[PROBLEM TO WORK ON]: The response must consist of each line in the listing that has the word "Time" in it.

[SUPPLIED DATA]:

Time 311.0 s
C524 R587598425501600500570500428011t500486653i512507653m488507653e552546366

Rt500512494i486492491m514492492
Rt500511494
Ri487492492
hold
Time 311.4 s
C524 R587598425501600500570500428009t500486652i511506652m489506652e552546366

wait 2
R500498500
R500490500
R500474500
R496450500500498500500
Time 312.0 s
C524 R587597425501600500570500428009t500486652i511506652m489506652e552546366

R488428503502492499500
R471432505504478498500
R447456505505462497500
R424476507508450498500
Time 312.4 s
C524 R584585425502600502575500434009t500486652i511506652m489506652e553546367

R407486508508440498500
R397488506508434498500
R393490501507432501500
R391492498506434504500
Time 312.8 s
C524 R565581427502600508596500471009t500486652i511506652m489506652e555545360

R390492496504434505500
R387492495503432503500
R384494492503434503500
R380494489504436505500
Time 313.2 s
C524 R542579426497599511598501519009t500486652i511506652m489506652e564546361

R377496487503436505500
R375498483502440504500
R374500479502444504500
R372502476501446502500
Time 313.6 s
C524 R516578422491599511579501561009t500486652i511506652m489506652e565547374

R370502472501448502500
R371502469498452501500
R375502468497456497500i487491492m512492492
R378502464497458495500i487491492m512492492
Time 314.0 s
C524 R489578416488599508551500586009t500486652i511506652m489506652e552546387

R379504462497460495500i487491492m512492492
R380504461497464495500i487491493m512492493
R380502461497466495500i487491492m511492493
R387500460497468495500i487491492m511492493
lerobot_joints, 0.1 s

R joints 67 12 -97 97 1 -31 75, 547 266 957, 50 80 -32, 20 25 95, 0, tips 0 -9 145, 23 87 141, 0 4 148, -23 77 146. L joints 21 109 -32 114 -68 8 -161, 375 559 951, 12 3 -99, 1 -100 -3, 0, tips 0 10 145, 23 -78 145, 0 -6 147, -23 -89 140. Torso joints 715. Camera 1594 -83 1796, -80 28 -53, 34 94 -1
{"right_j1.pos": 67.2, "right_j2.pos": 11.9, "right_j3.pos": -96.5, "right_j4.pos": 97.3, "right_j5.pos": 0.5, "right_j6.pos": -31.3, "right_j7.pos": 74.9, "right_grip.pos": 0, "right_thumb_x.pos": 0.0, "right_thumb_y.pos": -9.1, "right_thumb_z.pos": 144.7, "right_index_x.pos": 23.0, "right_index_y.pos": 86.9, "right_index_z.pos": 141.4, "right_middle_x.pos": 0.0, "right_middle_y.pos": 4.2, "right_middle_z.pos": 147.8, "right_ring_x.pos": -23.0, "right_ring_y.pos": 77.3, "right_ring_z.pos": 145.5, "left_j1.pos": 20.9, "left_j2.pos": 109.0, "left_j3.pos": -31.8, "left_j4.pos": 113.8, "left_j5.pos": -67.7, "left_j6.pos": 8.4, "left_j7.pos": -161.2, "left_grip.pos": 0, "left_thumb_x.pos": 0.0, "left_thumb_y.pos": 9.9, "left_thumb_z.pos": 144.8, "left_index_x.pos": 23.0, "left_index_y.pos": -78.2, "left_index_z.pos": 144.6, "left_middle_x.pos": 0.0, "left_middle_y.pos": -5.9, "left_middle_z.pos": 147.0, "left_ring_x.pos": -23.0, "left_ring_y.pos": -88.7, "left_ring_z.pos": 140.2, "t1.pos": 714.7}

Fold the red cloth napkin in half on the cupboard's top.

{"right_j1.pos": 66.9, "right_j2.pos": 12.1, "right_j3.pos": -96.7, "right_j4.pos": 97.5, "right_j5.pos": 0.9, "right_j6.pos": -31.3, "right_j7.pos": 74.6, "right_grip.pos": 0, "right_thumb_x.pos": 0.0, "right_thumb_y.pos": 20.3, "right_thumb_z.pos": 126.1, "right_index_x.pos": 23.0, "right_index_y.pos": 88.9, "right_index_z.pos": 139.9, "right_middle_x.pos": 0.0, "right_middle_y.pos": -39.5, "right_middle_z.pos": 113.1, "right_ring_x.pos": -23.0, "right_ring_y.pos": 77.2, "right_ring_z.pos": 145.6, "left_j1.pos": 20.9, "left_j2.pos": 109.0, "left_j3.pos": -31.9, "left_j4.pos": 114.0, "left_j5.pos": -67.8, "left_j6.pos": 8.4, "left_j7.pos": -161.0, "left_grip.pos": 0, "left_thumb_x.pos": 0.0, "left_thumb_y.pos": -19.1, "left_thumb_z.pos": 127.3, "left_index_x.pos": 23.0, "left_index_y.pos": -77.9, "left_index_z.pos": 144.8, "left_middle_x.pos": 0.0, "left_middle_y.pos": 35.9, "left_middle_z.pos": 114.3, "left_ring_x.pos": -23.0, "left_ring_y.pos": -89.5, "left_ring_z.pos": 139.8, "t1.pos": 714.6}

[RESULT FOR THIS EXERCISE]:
Time 311.0 s
Time 311.4 s
Time 312.0 s
Time 312.4 s
Time 312.8 s
Time 313.2 s
Time 313.6 s
Time 314.0 s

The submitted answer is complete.